Advantages and Disadvantages of Forming a Corporation in Vermont

From personal liability protection, business security and continuity, and easier access to capital, there are many advantages and few disadvantages to forming a corporation in Vermont.


Limited liability protection for Vermont businesses: 

Limited liability protection can be attained for corporations that have incorporated limited liability corporate structure. It is the legal structure where the corporate loss will not exceed the amount invested in the shares.
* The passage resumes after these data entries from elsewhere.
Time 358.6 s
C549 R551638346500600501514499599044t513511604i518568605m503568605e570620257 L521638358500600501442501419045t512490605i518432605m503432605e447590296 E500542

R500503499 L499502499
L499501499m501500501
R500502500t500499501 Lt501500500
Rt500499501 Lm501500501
Tax benefits of incorporating in Vermont

Concerning the type of incorporation chosen, you can avail of multiple tax benefits. S-corporation businesses get the leverage of zero income tax. Similarly, there are numerous corporation and sector-specific tax incentives in Vermont.


 Administrative complexities for Vermont corporations

The application process is quite lengthy in Vermont, which is the potential of costing a lot of money, time, and energy. For the same reason, you need to be so sure about your business, purpose, agenda, and far vision. The form

Double taxation for C-Corporations in Vermont

C-corporations are subjected to double taxation in Vermont. This means the business is being taxed at both the business entity level and shareholder level.

Recap of the key steps to form and maintain a Vermont corporation

  • Deciding on the nature of your business and the type of corporation that suits your business entity.
  • Finalize a unique name and check their availability.
  • Select a registered agent to make all the legal documentation easier and provide time-sensitive information.
  • File the Articles of Incorporation.
  • Frame Vermont corporate bylaws 
  • Obtain the EIN
  • Open a corporate bank account for carrying out all business transactions.
  • Comply with Vermont state tax registration procedures.
  • Hold the board meetings and form the agenda.
  • Maintain your Vermont annual reports.
  • File and pay periodic taxes on time.